Provide a citation and document provenance for your dataset
For appropriate attribution and provenance of a dataset, the following information should be included in the data documentation or the companion metadata file:
- Name the people responsible for the dataset throughout the lifetime of the dataset, including for each person:
- Name
- Contact information
- Role (e.g., principal investigator, technician, data manager)
According to the International Polar Year Data and Information Service, an author is the individual(s) whose intellectual work, such as a particular field experiment or algorithm, led to the creation of the dataset. People responsible for the data can include: individuals, groups, compilers or editors.
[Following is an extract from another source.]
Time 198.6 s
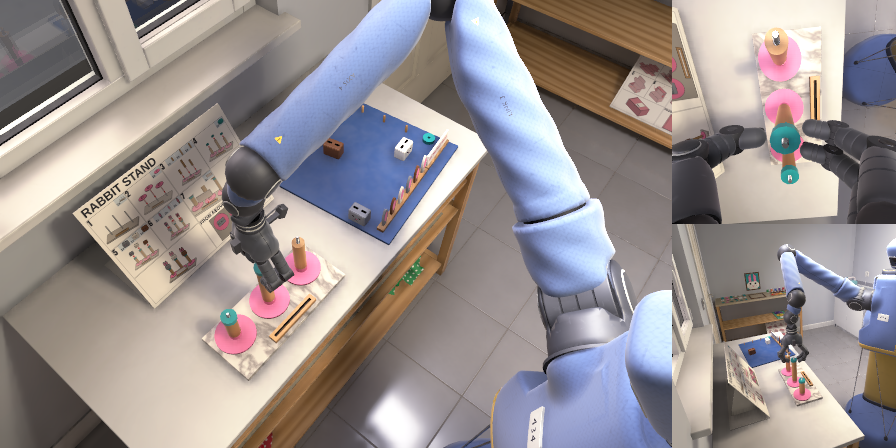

- Description of the context of the dataset with respect to a larger project or study (include links and related documentation), if applicable.
- Revision history, including additions of new data and error corrections. Links to source data, if the data in one dataset were derived from data in another dataset.
- List of project support (e.g., funding agencies, collaborators, material support).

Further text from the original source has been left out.